Duane also allocated money to Robert Smithson spiral pier (1970), a statue composed of basalt, clay, and salt crystals arranged in a spiral pattern on a lake in Utah. This work was also something Duane felt confident about, despite having little interaction with.

“For excavation,” she Tell an interview In 2016, “It was the openness and the feeling of having no boundaries that made it so exciting. For me it wasn’t a leap of faith.”

These days, the Duane Gallery continues to conquer some scrutiny by showcasing men almost exclusively – an imbalance that wasn’t entirely uncommon in the era, even among female merchants. In several interviews, Duane has carefully acknowledged that the response wasn’t entirely wrong. But she said to times In 2003, “I never thought about sex.”

Duane shocked the art world by closing a store in 1971—she simply didn’t feel like spending more money on the project, she said.
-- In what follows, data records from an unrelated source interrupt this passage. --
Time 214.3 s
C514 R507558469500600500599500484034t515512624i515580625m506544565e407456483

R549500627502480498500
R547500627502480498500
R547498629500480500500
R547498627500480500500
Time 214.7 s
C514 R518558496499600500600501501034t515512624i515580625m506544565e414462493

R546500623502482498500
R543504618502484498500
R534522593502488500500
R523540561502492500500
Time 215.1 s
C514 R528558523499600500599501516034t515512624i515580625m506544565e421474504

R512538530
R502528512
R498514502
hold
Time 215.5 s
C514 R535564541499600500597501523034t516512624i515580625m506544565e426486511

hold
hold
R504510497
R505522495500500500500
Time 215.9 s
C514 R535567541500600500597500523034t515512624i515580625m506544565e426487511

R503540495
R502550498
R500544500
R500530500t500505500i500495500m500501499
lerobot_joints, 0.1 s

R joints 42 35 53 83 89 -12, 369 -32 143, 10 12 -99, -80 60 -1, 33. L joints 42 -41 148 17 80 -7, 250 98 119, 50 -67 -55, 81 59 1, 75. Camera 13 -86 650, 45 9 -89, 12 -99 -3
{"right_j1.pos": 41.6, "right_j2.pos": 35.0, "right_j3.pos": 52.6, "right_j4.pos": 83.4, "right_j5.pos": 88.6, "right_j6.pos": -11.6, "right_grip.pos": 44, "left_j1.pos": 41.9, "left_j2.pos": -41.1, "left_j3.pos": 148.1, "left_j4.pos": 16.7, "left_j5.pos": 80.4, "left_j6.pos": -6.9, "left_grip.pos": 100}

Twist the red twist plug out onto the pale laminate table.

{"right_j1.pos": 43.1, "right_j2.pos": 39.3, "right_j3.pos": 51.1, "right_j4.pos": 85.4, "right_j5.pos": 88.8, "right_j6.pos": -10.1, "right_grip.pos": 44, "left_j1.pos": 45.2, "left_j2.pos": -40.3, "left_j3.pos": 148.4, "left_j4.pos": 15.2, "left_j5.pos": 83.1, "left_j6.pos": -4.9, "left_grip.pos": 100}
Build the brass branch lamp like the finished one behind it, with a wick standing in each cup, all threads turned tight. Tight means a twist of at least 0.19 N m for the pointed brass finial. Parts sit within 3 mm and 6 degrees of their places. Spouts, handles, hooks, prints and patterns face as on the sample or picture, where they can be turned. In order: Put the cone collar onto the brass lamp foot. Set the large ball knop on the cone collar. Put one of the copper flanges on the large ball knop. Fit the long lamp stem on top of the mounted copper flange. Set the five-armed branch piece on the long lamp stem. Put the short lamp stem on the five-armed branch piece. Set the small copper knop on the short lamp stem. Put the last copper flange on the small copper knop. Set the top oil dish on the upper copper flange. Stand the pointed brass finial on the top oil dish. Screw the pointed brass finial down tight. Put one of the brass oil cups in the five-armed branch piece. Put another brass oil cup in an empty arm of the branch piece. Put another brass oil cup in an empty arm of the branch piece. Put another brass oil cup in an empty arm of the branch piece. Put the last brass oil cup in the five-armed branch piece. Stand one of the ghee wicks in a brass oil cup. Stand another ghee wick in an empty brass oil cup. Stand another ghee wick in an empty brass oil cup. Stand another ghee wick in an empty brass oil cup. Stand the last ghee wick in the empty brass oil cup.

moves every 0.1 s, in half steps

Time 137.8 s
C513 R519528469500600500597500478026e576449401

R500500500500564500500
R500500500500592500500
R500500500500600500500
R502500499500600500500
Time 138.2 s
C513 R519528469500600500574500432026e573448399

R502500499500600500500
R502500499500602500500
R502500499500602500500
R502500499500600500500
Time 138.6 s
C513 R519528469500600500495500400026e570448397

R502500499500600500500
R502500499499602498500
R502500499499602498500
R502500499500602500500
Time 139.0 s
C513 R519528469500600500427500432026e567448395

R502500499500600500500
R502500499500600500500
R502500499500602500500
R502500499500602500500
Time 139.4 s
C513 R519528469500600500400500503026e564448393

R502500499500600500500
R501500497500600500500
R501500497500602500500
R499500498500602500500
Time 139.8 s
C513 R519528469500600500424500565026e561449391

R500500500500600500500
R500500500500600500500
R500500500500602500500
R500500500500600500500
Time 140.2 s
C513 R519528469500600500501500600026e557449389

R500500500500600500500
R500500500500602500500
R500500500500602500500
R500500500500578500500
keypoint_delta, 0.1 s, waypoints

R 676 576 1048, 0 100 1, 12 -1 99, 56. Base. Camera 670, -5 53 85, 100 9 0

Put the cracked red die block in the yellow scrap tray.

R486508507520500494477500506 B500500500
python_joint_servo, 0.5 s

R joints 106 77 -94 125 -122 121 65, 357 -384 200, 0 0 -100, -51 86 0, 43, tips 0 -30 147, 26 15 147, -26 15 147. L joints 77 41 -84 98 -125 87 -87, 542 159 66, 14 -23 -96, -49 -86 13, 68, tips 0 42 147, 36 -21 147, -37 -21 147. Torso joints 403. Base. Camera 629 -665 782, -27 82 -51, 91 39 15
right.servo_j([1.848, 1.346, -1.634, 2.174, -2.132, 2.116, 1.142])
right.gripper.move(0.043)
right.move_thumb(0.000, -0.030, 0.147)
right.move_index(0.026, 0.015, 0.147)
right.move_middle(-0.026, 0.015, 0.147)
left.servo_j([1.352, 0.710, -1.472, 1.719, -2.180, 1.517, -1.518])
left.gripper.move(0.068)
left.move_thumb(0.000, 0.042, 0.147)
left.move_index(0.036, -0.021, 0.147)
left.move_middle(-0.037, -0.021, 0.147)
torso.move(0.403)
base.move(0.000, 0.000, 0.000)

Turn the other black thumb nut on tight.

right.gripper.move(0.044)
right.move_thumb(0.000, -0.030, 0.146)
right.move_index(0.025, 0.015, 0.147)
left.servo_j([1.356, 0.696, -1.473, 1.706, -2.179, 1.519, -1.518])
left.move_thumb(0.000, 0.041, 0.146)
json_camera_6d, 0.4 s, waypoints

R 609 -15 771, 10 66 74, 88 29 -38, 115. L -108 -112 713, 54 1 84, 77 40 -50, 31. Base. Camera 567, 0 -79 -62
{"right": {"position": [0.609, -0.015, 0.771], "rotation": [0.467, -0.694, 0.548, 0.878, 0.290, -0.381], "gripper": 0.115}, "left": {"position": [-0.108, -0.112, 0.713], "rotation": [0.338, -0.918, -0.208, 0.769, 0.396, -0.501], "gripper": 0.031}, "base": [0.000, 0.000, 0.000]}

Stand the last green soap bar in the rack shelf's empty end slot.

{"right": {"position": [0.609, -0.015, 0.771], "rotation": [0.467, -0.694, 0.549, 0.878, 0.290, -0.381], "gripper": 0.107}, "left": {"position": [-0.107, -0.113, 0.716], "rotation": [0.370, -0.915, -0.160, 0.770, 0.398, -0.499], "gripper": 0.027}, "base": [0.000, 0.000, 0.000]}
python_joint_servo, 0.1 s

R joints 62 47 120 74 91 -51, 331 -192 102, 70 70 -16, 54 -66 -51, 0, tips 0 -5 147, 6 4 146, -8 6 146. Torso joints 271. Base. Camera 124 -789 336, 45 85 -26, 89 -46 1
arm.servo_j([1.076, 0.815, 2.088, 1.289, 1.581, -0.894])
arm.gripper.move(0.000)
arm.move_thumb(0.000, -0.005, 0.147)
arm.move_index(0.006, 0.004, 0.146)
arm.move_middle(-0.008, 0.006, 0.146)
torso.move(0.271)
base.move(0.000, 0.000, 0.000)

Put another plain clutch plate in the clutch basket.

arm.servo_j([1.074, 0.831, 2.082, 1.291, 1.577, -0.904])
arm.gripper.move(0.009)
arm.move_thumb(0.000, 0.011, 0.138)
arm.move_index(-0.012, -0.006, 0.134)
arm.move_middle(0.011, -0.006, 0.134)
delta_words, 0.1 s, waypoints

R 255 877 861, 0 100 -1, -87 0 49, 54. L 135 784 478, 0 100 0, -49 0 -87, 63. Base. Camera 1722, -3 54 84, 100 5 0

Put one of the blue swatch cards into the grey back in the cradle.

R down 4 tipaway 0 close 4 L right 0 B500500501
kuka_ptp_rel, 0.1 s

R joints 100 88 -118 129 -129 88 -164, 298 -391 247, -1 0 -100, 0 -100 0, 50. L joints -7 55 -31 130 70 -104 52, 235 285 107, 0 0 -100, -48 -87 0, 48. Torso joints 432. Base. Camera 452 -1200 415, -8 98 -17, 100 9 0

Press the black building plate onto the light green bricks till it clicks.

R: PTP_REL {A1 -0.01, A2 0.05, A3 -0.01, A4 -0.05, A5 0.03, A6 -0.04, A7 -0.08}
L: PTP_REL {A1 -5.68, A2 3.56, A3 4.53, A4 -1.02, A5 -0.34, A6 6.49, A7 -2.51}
Instead, she devoted herself to an art of her own making, taking pictures that have since been published in books. In 1996, with artist Charles Ross and architect Laban Wingert, she unveiled Duan Light Reservea chapel-like space in Montezuma, New Mexico, creates superior light effects using prisms built into the structure.

Over the years, Duane has separated the business into her holdings. Provided some works, including a copy of Di Maria lightning fieldof the Dia Art Foundation, which now shows many of the artists it has worked with, and its 2013 pledge to NGA includes approximately 250 works in the museum’s permanent collection on postwar art.

When NGA’s will was announced, interest in Duane erupted again, and a retrospective travel exhibition ensued, as did her autobiography and exhibition written by the late curator Germano Celante.

In a statement about the gift being pledged at the time, Meyer said, “Dwan was interested in new aesthetic forms and ideas. She was a patron as much as a salesman. Her gallery represents an alternative to today’s landscape, where it is primarily dominated by commercial values.”